Cool upgrade for our printers prepared by the team in ZHAW Institute of Mechatronic Systems

But getting back to the topic – what don’t we like about the current state of open-source development in the 3D printing field? To make it clear, I’ll summarize it into a few key points:

  • The standard GNU GPL license under which our printers and software are available is very vague, written in a complicated way, and open to various interpretations. It was developed by academics for academic purposes. The 3D printing community has begun to use it for hardware for which it is not entirely suitable. A violation of this license can be enforced under copyright law, but these regulations differ in each country, and potential disputes can be long and expensive.
  • In the current market for 3D printers and the software around them, many companies interpret open-source licenses in their way. They often do not release source code or only release parts of it, and only after the community puts them under pressure.
  • There are 1:1 clones of hardware or software on the market that do not bring anything back to the community.
  • When code is taken over, copyright headers and development history logs are often deleted from repositories, erasing any trace of the original code’s authors.
  • Devices or software manufacturers who use open source do not give enough credit to the original authors. In their welcome screens, readme files, or websites, you will often find no information about the origins of the product.
  • Contributions to shared repositories are not equal – in other words, some parties take improvements from others but do not contribute themselves.
  • It is suspected that new commercial projects are being created based on open-source projects. However, their code is closed, and they apply for local patents that can eventually be expanded globally.

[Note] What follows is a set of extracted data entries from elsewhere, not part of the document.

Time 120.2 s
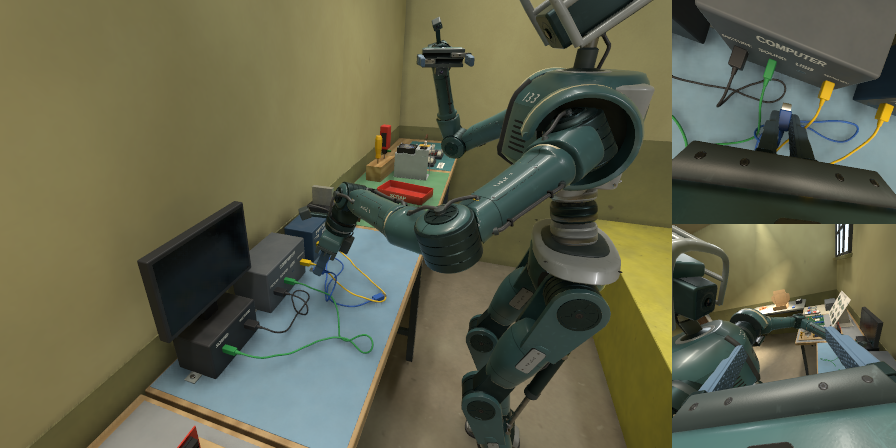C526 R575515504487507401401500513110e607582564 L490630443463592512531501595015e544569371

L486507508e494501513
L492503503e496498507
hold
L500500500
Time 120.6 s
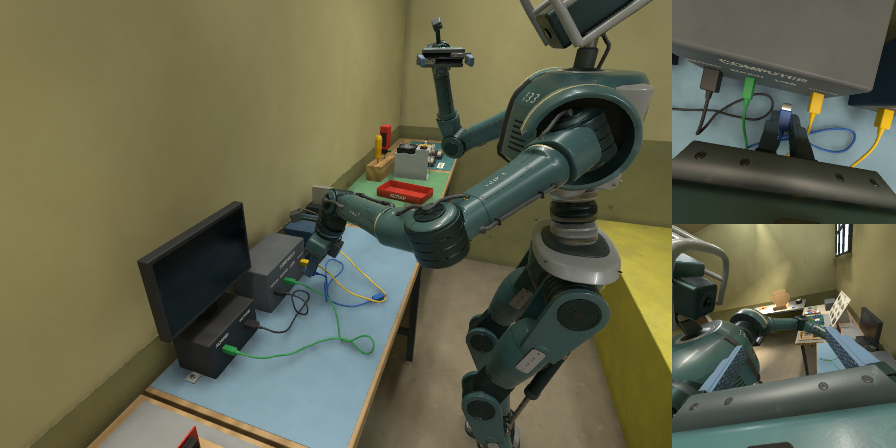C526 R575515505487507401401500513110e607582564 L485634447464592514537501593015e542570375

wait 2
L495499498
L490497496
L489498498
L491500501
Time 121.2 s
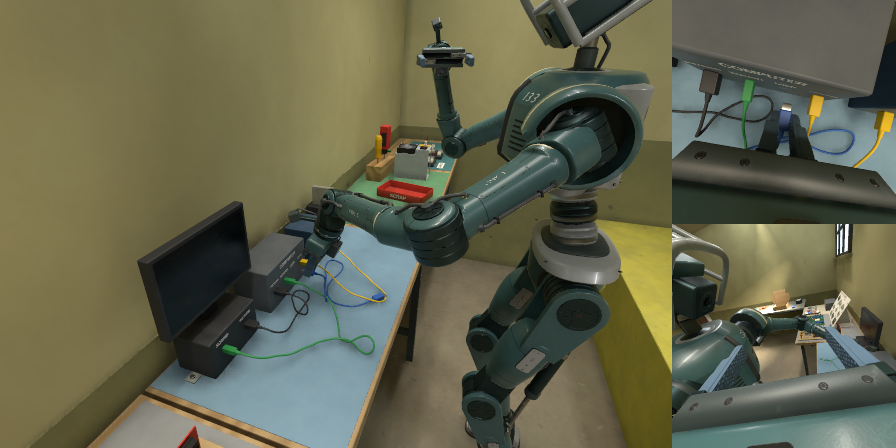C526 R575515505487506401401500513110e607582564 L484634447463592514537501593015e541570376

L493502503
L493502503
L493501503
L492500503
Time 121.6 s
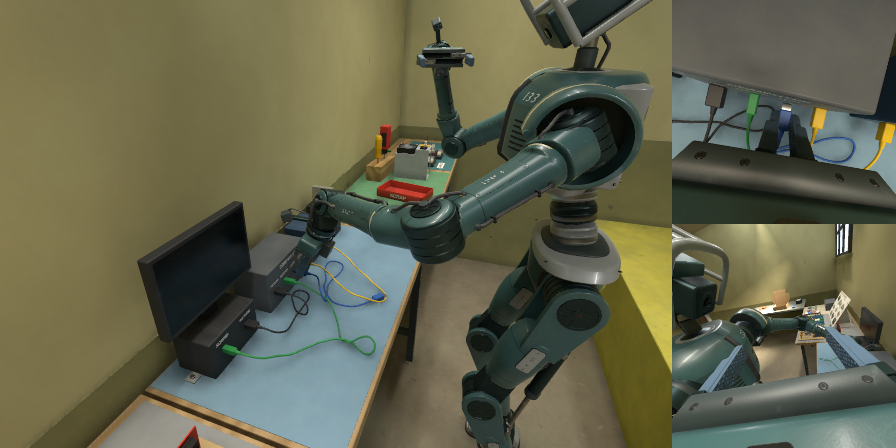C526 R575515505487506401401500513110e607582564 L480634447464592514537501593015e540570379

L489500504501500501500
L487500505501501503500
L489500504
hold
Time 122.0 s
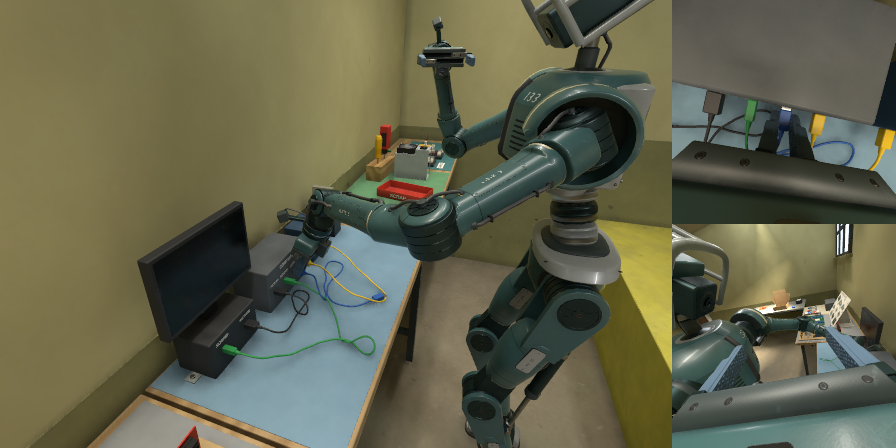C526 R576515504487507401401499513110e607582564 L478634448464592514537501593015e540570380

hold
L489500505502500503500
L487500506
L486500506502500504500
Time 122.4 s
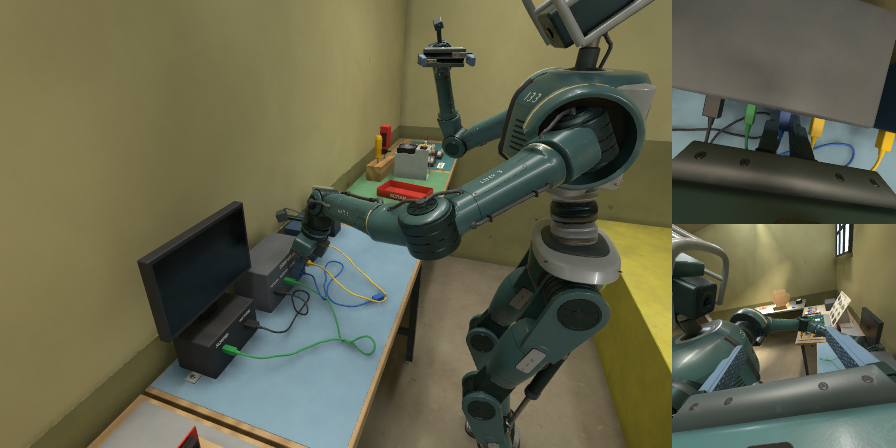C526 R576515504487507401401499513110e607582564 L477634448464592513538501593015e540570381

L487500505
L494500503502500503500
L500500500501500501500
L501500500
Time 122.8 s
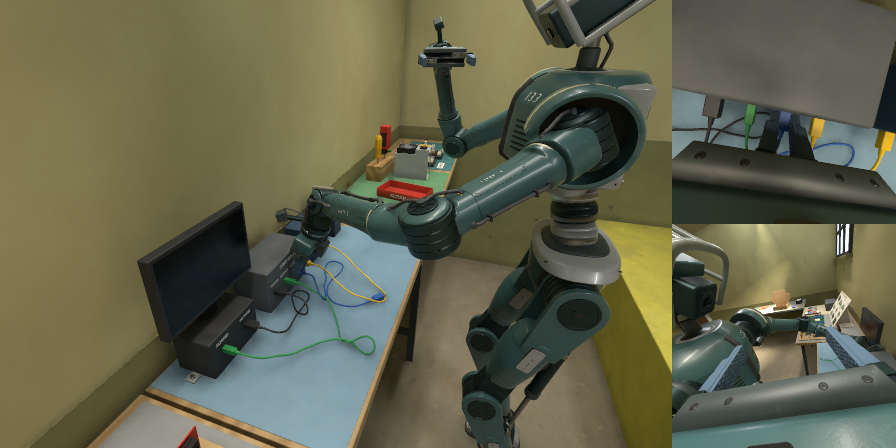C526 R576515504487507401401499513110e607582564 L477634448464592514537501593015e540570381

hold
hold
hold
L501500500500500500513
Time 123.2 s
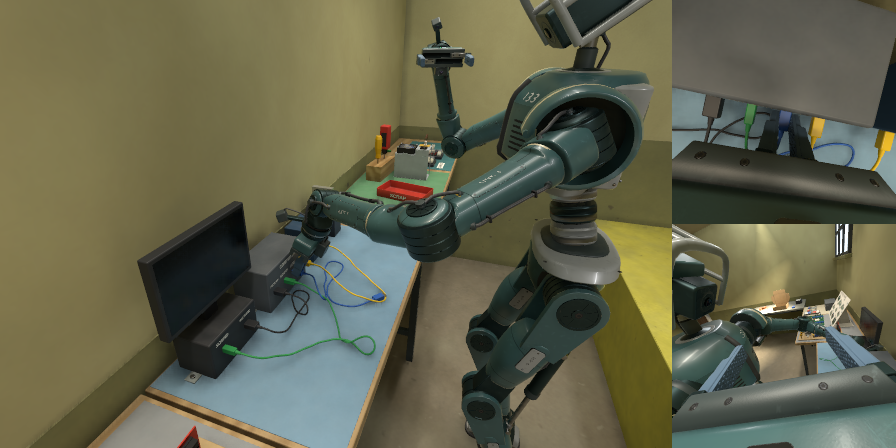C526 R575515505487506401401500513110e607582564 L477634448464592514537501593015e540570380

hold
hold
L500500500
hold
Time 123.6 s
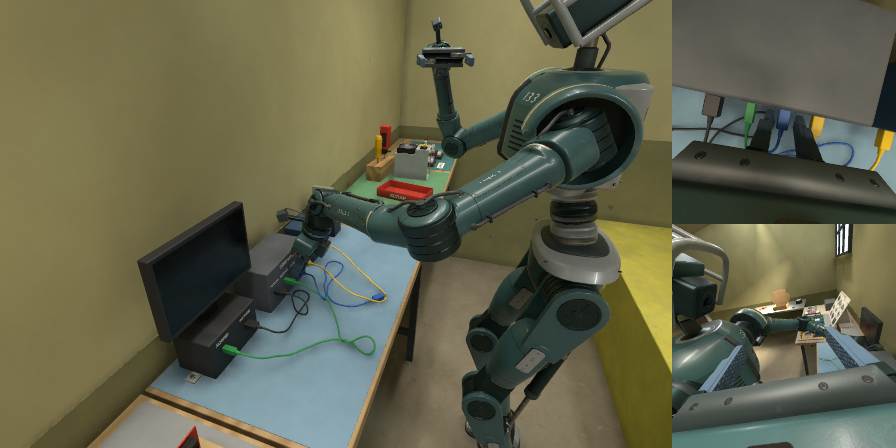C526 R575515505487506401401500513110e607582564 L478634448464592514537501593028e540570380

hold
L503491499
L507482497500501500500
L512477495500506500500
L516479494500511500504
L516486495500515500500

All of these points also imply possible corrective actions. The question is, how to achieve them while still remaining open source and supporting the community? Some time ago, I started thinking about a new license to address these issues more clearly. So I put together a few working points that I would like to see in such a license:

  • If you’re using some code or blueprints to bring software or hardware to market, the original code’s authorship must be clearly stated on the product or in the software. Additionally, deleting copyright information from headers and history from repositories is prohibited.
  • The production of nearly exact 1:1 clones for commercial purposes is not allowed.
  • License for manufacturing spare parts is valid for service, modification, or educational purposes.
  • Upgrades and additional modifications based on original parts are allowed and welcome.
  • Parts that can be considered consumables (e.g., thermistors, heater blocks, fans, printing plates, etc.) can be manufactured and sold commercially after the verification by the licensor based on the presentation of samples.
  • If a product is labeled by the manufacturer as obsolete (or cannot be purchased or ordered for longer than 3 months), the non-commercial clause is automatically terminated if identical parts are no longer produced within the successor of the product or cannot be purchased separately.
  • If the licensor ceases its activity, the non-commercial clause is terminated.

Right now, with the release of MK4, we will make available models of all plastic parts and firmware sources (they are already out since the release of the first XL firmware). However, due to the current state of the electronic components market and also the issues outlined above, we will not rush to release the electronics plans just yet. We would like to release them already under the new license.

Basically, what I would like to do with this article is to start a discussion. I want to hear what you think about this, and I’d like to include prominent figures from the open source fields, Youtube personalities, journalists, and other 3D printing and open-source hardware companies in the talks. If we can all agree that the current situation is not ideal, let’s work together to improve it.